Lets run the test again with a new HPL.dat file:-
[mpiuser@headnode Linux_PII_FBLAS_gm]$ cat HPL.dat HPLinpack benchmark input file Innovative Computing Laboratory, University of Tennessee HPL.out output file name (if any) 6 device out (6=stdout,7=stderr,file) 1 # of problems sizes (N) 3256 Ns 1 # of NBs 100 NBs 0 PMAP process mapping (0=Row-,1=Column-major) 1 # of process grids (P x Q) 1 Ps 2 Qs 16.0 threshold 3 # of panel fact 0 1 2 PFACTs (0=left, 1=Crout, 2=Right) 2 # of recursive stopping criterium 2 4 NBMINs (>= 1) 1 # of panels in recursion 2 NDIVs 3 # of recursive panel fact. 0 1 2 RFACTs (0=left, 1=Crout, 2=Right) 1 # of broadcast 0 BCASTs (0=1rg,1=1rM,2=2rg,3=2rM,4=Lng,5=LnM) 1 # of lookahead depth 0 DEPTHs (>=0) 2 SWAP (0=bin-exch,1=long,2=mix) 64 swapping threshold 0 L1 in (0=transposed,1=no-transposed) form 0 U in (0=transposed,1=no-transposed) form 1 Equilibration (0=no,1=yes) 8 memory alignment in double (> 0) [mpiuser@headnode Linux_PII_FBLAS_gm]$
[mpiuser@headnode Linux_PII_FBLAS_gm]$ mpiexec -n 2 ./xhpl > performance.txt
[mpiuser@headnode Linux_PII_FBLAS_gm]$ grep ^WR performance.txt WR00L2L2 3256 100 1 2 5.06 4.552e+00 WR00L2L4 3256 100 1 2 4.14 5.563e+00 WR00L2C2 3256 100 1 2 4.88 4.715e+00 WR00L2C4 3256 100 1 2 4.65 4.950e+00 WR00L2R2 3256 100 1 2 4.94 4.661e+00 WR00L2R4 3256 100 1 2 4.61 4.994e+00 WR00C2L2 3256 100 1 2 5.60 4.114e+00 WR00C2L4 3256 100 1 2 3.80 6.056e+00 <<<--- Highest! WR00C2C2 3256 100 1 2 5.11 4.510e+00 WR00C2C4 3256 100 1 2 4.39 5.251e+00 WR00C2R2 3256 100 1 2 4.92 4.685e+00 WR00C2R4 3256 100 1 2 4.43 5.196e+00 WR00R2L2 3256 100 1 2 4.65 4.951e+00 WR00R2L4 3256 100 1 2 4.67 4.931e+00 WR00R2C2 3256 100 1 2 4.19 5.500e+00 WR00R2C4 3256 100 1 2 4.58 5.030e+00 WR00R2R2 3256 100 1 2 5.59 4.119e+00 WR00R2R4 3256 100 1 2 4.36 5.283e+00 [mpiuser@headnode Linux_PII_FBLAS_gm]$
As you can see above, one of the lines state 6.056 GFlops! Alhumdulillah.
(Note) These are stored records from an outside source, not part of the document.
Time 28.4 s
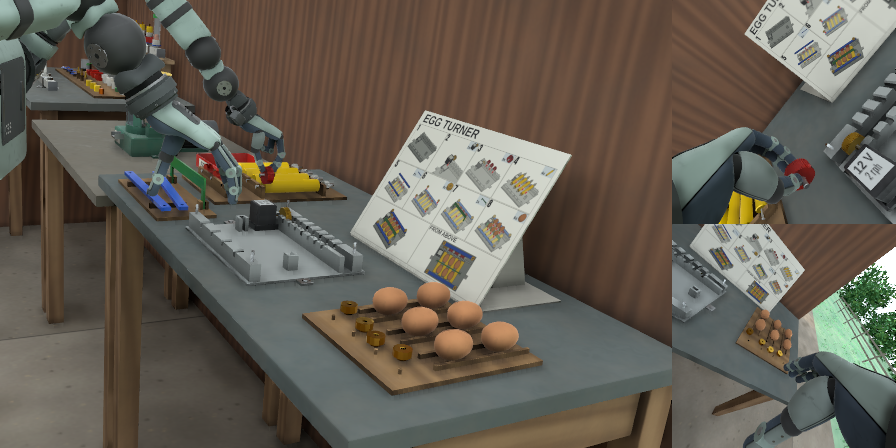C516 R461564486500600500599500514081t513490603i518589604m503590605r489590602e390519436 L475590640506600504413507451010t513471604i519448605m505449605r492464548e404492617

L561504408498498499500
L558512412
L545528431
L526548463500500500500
Remember, this is the output from two node cluster.
Now lets see how much we should get in reality from one node:-
1 processors * 1 cores * 4 FLOPS / clock cycle * 2.2 GHz = 8.8 GFlops .
4Flops /clock Cycle is a fixed value, and is true for most of the modern processors. If I ignore any of the communication overheads between two nodes, I should be getting ideally , 8.8 GHz x 2 = 17.6 GFLOPS in total. Whereas, I am getting less than half (6 GFlops) on my test cluster. There is a reason to it. My nodes are VMware machines. As soon as they get a job, their CPU is shared in half. You also need to keep in mind the overhead/CPU usage of the host machine as well. So on real machines, I should get around 6GHz x 2 = 12 GFLOPS.
Efficiency of a cluster is simply : (Number of GFLOPS achieved / Number of theoratical GFLOPS) * 100 .
My cluster's efficiency looks like: (6 / 17.6) * 100 = 34 %
Later, I will show you the results from a real cluster, and the efficiency level. InshaAllah.